Whereas many people see the extensive coniferous forests of the Pacific Northwest as great wildlife habitat, I, as a wildlife biologist, am aware that the richest wildlife habitats in this region are the small pockets of deciduous forest. Recognizing the much higher value of deciduous forest as wildlife habitat, I have less trouble accepting the presence of sasquatches in Central and eastern Canada, and the midwestern, eastern and southern US. Home ranges for a large mammal in such habitat would likely be smaller than that required in the less productive coniferous forests of the Pacific Northwest. (Having said that, there is one area of the Pacific Northwest that is very productive indeed. That is the coast with its rich shellfish resources.)

In 2000, I spent several days recording sasquatch reports by state and county from John Green's files. I subsequently mapped these reports to get a continental picture of the distribution of reports. I am currently attempting to publish the results. Despite shortcomings in the data, they show a number of things.


A map of western North America shows that:

(1) most reports do indeed come from provinces and states on the Pacific coast (northern California, Oregon, Washington, British Columbia.)

(2) There is a band of states and provinces just interior to the west coast states and provinces which also has high numbers of reports.

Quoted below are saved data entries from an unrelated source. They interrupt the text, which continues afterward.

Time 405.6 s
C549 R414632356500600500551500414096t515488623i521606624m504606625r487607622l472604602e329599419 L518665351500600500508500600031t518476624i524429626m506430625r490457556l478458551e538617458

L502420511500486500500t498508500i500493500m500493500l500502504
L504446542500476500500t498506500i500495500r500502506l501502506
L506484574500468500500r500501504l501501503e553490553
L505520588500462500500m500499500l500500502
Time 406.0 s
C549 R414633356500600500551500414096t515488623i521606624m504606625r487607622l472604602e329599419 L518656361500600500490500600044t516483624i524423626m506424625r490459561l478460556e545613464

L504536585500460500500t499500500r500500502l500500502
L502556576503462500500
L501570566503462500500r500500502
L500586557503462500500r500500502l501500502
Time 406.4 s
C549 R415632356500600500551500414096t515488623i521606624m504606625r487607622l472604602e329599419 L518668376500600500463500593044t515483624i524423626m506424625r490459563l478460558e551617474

These states and provinces include Alberta, Idaho, and Montana.

(3) States and provinces interior to these two bands tend to have fewer reports.

(4) Remarkably to some of us, there is another part of North America, the US midwest and east, in which some states have numbers of sasquatch reports high enough to be comparable with some states and provinces in the Pacific Northwest. These states are Ohio, Pennsylvania, and Maryland. Adjacent to and near these states are other states and provinces with relatively high numbers of reports: Michigan, New York, Manitoba. Somewhat by itself in southeastern US is Florida with a larger number of reports.

(5) Just as remarkable is the fact that almost every state east of the great plains has significant numbers of sasquatch reports. Texas is interesting in that most sasquatch reports from this state are from the well-wooded, well-watered eastern part, as opposed to the west Texas dry country which most people envision when they think of that state.In general terms these data support John Green's hypothesis that areas with over 20 inches of rainfall have more reports than areas with less rainfall. Very dry areas have very few reports indeed.